No router can ever be 100% secure, though I feel it really is time to stop this non-sense of selling remote management as a good thing, and some router company have the courage to end the silliness to managing routers away from home. Get a secure VPN box for that, because in the end embedded web apps are very hard to lock down, but rather easy to bypass.
Indeed, here is just a small listing of artifacts ASUS left in the AiCloud that are accessible without auth. Yes, they do take a rather high level of skill to exploit, but nevertheless, why are they in there.

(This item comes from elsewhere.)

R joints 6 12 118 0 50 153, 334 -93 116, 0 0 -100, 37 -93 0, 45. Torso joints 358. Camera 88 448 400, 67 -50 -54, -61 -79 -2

(some dupes, some old firmware, some new firmware all AiCloud side)
/smb/css/upload.html
/smb/css/video.html
/smb/js/jplayer/
/smb/js/davclient.js/doc/
/smb/css/audio.html
/smb/tmp/etc/web/hdr.html
/smb/tmp/etc/web/ftr.html
/smb/js/davclient.js/test_client.html
/smb/js/davclient.js/dommer/example.html
/smb/js/davclient.js/dommer/run_tests.html
/smb/js/davclient.js/doc/davclient.html
/smb/js/davclient.js/minisax.js/example.html
/smb/css/makedir.html
/smb/js/davclient.js/test_fs.html
/smb/css/setting.html
/smb/css/rename.html
/smb/css/login.html
/smb/js/davclient.js/minisax.js/
/smb/tmp/etc/web/config.html
/smb/css/upload.html
/smb/css/video.html
/smb/js/jplayer/
/smb/js/davclient.js/doc/
/smb/css/audio.html
/smb/tmp/etc/web/hdr.html
/smb/tmp/etc/web/ftr.html
/smb/tmp/etc/web/config.html
/smb/js/davclient.js/test_client.html
/smb/js/davclient.js/dommer/example.html
/smb/js/davclient.js/dommer/run_tests.html
/smb/js/davclient.js/doc/davclient.html
/smb/js/davclient.js/minisax.js/example.html
/smb/css/sharelink.html
/smb/css/status-401.html
/smb/css/makedir.html
/smb/js/davclient.js/test_fs.html
/smb/css/setting.html
/smb/css/rename.html
/smb/css/login.html
/smb/js/davclient.js/minisax.js/
Not to mention that AiCloud on the older firmware, can be mounted as a WEBDAV share and a huge number of folders had unauth read write access, with trivial ways to execute files. Newer firmware can still be mounted, but they reduced what can be changed or executed. Should be no unauth webdav mounting, period.
Moreover, I've already defeated their Aicloud again using the ?mobile=1 feature, to access local samba shares. They may have fixed it now, don't know.
But back to the FTP thing, yes, they did know back last July and in my opinion they just never considered it a bug. Not until the PCWorld Norway editor approached them, did they lift a finger to fix it. Seems a bit shirtty to show the most concern only when the media is involved. A lot of people lost a lot of personal data, and still over 12k ftp sites still open. Not cool, and those that blamed the end users, I think that was a dick move. Be protective of ASUS fine, but lets call a spade a spade when we see one. None of them deserved what they got, not one.
People can say it's just business, and many of can say that its just as much in our right to call them out on BS when we see it.